The objective of the thesis is to exploit technology agents to develop a multiagent system, these agents being guided by ontologies, to collect, capture, filter, classify and structure the contents of the Web coming from several sources of information, in a scenario of support to technology watch at the CSTB (French Scientific and Technical Center for Building).
First of all, we analysed the task of monitoring for the field considered (construction and building) which is carried out at CSTB to choose a relevant scenario of monitoring and to build an ontology which will guide the search and the extraction of information. On the one hand, this ontology inherits the vocabulary in the ontology O'CoMMA which was developed for the CoMMA European IST project (2000-2001). On the other hand we added concepts and relations concerning not only the field of Construction but also the actors, tasks, and information sources in the technological monitoring process too.

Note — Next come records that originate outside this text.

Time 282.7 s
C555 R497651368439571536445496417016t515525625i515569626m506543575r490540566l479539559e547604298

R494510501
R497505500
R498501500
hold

After identifying the important roles of ontology in each phase in technological monitoring process, we proposed an ontology based approach for building an information system supporting technology monitoring implemented by agents. One of the most important work in this system is to find out useful resources on the Web, and then annotate them using the ontology so that user can retrieve them easily through the semantic search engine Corese.
To do so, we proposed an algorithm using ontology to search the Web with Google and then generate automatically the RDF annotations from these results of Google . The algorithm has been implemented and is currently in the phase of test. As further work, we will continue to test our algorithm and extend it to improve the results. In parallel, we will design and implement a subsociety of annotator agents encapsulating this algorithm, working in cooperation with other agents dedicated to other tasks in the technological monitoring system.